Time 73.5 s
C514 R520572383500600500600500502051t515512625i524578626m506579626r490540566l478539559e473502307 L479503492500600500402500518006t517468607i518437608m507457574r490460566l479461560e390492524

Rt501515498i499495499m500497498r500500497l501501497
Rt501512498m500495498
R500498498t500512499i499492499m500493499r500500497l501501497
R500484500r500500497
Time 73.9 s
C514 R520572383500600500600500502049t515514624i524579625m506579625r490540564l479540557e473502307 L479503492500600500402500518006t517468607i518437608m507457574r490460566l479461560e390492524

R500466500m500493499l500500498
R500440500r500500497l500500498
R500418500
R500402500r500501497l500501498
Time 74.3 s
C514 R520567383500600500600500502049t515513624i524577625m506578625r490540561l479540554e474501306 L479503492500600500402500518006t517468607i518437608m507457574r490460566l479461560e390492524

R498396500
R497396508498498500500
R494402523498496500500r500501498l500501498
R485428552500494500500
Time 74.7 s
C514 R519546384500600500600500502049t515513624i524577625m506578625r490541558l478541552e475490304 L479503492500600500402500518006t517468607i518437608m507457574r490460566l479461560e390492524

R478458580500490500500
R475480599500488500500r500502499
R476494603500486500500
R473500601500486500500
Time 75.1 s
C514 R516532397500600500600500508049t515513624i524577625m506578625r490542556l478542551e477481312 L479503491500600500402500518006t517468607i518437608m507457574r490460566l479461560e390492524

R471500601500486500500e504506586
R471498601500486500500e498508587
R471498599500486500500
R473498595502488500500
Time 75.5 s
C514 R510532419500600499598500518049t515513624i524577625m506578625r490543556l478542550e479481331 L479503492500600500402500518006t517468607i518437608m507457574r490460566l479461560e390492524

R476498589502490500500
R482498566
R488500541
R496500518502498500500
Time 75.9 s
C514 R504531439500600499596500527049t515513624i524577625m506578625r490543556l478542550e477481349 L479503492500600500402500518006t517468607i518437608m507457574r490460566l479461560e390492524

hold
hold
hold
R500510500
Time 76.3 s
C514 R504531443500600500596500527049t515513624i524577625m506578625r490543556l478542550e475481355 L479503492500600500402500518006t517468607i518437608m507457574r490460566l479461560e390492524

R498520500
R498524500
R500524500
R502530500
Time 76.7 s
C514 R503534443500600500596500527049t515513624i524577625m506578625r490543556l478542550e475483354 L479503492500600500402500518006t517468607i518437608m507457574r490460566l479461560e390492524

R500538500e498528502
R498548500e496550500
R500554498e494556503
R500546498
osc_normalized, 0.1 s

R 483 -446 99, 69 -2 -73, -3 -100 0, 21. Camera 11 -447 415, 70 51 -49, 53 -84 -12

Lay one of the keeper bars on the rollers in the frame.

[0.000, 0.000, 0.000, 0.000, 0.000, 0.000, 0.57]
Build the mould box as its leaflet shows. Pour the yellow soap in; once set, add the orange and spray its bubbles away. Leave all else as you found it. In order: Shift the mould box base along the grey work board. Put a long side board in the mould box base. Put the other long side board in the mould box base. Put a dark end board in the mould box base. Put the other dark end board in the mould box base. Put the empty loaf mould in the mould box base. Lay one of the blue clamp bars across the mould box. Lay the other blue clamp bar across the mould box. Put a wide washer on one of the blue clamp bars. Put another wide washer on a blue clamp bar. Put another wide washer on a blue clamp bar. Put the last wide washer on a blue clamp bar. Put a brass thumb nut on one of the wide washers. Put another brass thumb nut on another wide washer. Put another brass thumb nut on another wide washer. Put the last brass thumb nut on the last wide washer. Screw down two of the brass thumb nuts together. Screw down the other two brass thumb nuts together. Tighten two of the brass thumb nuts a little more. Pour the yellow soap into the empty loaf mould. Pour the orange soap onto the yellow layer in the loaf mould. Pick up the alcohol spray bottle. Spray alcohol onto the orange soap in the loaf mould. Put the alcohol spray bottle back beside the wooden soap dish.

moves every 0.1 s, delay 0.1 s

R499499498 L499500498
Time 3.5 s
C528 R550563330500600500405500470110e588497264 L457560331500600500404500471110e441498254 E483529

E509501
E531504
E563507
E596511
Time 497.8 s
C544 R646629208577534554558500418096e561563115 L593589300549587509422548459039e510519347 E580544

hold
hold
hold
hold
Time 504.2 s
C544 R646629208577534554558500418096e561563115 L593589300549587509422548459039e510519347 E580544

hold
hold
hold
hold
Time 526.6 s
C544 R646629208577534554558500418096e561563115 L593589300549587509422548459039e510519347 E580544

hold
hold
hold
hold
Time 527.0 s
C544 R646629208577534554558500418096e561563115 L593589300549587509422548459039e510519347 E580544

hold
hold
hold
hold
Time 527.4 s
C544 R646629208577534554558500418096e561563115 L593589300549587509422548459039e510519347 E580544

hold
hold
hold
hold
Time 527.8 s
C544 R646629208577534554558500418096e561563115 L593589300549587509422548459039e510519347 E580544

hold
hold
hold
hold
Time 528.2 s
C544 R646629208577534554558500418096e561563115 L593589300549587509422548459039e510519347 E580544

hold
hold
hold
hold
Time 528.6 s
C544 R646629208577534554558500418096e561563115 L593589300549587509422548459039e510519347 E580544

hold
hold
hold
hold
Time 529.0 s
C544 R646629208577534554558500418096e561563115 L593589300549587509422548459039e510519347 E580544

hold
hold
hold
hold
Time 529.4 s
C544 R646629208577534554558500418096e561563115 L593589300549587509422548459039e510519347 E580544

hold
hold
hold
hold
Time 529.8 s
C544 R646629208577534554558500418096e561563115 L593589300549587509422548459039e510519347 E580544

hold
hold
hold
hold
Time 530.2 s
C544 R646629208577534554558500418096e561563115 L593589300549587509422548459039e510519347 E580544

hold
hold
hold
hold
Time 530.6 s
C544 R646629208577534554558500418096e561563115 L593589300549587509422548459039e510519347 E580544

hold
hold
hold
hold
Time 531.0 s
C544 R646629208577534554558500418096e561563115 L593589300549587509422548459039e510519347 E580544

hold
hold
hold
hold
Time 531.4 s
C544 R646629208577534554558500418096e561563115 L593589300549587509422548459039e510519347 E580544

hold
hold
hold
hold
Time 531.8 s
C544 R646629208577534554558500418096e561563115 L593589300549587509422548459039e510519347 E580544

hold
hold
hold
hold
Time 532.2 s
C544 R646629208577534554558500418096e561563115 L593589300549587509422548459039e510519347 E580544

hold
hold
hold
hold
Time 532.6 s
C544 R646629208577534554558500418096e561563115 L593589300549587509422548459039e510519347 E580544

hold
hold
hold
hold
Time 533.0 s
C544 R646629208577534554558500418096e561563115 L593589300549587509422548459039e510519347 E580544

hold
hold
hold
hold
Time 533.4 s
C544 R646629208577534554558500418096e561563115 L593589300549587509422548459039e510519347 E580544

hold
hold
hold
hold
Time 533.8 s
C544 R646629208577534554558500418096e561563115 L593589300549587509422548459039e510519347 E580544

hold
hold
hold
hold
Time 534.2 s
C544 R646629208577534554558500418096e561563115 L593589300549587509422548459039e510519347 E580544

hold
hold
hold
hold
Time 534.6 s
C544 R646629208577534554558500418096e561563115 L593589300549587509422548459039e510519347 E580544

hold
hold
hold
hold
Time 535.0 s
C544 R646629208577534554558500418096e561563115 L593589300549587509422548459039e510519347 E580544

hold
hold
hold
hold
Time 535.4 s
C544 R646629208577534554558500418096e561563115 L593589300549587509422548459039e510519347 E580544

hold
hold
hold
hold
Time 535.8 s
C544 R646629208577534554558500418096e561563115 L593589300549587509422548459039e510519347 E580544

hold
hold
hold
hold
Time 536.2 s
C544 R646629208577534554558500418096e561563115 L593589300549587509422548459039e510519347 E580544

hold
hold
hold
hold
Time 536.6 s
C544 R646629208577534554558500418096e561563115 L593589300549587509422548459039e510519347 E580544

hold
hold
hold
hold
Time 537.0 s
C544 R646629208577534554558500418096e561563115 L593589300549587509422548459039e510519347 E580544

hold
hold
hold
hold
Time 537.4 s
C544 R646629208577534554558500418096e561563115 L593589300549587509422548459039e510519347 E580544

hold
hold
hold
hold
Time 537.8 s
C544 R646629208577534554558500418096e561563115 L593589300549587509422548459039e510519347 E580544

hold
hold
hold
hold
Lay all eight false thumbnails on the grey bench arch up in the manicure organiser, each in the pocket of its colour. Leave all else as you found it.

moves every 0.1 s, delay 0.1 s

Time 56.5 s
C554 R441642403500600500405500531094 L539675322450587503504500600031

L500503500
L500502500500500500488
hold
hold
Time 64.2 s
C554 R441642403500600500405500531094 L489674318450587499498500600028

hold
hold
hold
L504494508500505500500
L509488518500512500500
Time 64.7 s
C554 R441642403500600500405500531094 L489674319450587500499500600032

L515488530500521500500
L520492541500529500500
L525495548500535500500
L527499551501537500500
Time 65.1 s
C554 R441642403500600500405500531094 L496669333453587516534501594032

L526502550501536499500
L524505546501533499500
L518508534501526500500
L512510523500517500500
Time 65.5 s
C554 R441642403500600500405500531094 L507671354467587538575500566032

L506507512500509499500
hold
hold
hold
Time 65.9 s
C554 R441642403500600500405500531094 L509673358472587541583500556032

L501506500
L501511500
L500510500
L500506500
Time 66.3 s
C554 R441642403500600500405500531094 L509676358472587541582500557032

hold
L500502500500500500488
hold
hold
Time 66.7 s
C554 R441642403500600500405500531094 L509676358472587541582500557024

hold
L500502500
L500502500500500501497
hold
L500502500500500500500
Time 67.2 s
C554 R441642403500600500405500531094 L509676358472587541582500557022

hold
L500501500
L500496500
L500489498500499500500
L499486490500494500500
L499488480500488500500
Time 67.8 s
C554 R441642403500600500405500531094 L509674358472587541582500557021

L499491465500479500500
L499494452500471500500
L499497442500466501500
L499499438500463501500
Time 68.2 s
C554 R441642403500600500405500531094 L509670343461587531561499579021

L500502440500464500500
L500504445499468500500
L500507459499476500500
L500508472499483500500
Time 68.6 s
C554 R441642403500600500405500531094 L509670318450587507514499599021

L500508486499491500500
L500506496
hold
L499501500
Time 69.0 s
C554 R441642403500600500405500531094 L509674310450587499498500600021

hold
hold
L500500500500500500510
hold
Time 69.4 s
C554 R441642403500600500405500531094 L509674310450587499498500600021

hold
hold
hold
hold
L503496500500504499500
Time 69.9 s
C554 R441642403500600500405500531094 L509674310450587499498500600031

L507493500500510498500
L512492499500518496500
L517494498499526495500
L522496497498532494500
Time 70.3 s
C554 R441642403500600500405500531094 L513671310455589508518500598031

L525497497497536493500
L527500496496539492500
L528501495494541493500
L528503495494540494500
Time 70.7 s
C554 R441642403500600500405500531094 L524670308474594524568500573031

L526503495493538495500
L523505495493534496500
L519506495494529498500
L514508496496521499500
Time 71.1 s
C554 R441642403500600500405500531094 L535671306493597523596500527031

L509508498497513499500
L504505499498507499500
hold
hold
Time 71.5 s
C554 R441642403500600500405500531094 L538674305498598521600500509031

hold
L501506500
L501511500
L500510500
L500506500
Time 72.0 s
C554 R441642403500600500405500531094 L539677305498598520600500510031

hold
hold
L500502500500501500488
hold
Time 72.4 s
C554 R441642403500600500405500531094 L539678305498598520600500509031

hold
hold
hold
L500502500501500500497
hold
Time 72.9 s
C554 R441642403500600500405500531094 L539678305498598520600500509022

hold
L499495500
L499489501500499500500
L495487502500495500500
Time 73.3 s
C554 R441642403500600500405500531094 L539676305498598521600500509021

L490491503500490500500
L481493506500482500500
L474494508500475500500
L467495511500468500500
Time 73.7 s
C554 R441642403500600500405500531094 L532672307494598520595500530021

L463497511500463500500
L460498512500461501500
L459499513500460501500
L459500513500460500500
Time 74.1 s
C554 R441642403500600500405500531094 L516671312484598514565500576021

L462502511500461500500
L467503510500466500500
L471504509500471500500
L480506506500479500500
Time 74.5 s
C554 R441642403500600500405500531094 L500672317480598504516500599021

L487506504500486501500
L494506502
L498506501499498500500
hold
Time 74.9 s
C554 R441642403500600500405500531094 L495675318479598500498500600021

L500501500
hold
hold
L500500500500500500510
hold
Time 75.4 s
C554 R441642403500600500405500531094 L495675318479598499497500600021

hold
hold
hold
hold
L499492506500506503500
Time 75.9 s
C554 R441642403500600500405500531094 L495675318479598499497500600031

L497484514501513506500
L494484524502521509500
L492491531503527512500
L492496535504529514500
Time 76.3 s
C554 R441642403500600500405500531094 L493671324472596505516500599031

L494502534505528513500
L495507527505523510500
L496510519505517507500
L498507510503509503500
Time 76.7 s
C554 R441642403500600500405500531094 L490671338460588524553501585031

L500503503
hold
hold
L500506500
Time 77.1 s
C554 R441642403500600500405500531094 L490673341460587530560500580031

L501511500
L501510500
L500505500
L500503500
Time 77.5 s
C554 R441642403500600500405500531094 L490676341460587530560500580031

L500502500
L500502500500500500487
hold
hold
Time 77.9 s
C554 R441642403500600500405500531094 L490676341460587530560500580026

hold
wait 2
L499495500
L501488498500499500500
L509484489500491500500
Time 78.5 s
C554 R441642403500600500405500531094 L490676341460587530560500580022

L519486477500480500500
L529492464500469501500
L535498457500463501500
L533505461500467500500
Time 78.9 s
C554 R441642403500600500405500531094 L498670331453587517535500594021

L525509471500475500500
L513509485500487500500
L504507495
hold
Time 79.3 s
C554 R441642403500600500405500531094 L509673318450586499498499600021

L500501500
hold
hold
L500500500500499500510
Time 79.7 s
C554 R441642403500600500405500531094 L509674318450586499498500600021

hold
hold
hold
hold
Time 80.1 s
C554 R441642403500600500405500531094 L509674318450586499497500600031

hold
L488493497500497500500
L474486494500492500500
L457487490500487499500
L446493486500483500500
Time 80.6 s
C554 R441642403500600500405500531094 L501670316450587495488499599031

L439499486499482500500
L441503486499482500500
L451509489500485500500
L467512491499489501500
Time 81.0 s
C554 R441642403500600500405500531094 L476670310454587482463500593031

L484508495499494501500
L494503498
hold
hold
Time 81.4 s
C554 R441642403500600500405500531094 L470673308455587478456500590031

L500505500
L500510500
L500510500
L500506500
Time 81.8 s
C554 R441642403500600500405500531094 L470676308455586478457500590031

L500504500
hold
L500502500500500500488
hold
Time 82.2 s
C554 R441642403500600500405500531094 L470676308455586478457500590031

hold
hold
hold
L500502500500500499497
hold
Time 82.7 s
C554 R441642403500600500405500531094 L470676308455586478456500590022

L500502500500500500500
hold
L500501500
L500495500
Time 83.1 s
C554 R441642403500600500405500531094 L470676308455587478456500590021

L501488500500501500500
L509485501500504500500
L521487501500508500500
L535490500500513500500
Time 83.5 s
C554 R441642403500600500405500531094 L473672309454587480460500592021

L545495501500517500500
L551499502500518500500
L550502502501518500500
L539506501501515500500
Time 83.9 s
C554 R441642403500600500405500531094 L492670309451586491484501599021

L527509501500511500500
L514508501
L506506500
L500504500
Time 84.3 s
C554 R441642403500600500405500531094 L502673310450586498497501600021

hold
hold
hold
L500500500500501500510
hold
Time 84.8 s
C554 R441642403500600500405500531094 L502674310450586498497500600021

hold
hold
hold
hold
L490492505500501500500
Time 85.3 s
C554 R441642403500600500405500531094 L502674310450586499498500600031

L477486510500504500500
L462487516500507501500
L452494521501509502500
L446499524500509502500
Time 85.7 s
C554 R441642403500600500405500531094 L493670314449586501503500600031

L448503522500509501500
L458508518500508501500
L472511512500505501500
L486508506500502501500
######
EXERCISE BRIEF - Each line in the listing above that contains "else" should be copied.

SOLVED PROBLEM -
Build the mould box as its leaflet shows. Pour the yellow soap in; once set, add the orange and spray its bubbles away. Leave all else as you found it. In order: Shift the mould box base along the grey work board. Put a long side board in the mould box base. Put the other long side board in the mould box base. Put a dark end board in the mould box base. Put the other dark end board in the mould box base. Put the empty loaf mould in the mould box base. Lay one of the blue clamp bars across the mould box. Lay the other blue clamp bar across the mould box. Put a wide washer on one of the blue clamp bars. Put another wide washer on a blue clamp bar. Put another wide washer on a blue clamp bar. Put the last wide washer on a blue clamp bar. Put a brass thumb nut on one of the wide washers. Put another brass thumb nut on another wide washer. Put another brass thumb nut on another wide washer. Put the last brass thumb nut on the last wide washer. Screw down two of the brass thumb nuts together. Screw down the other two brass thumb nuts together. Tighten two of the brass thumb nuts a little more. Pour the yellow soap into the empty loaf mould. Pour the orange soap onto the yellow layer in the loaf mould. Pick up the alcohol spray bottle. Spray alcohol onto the orange soap in the loaf mould. Put the alcohol spray bottle back beside the wooden soap dish.
Lay all eight false thumbnails on the grey bench arch up in the manicure organiser, each in the pocket of its colour. Leave all else as you found it.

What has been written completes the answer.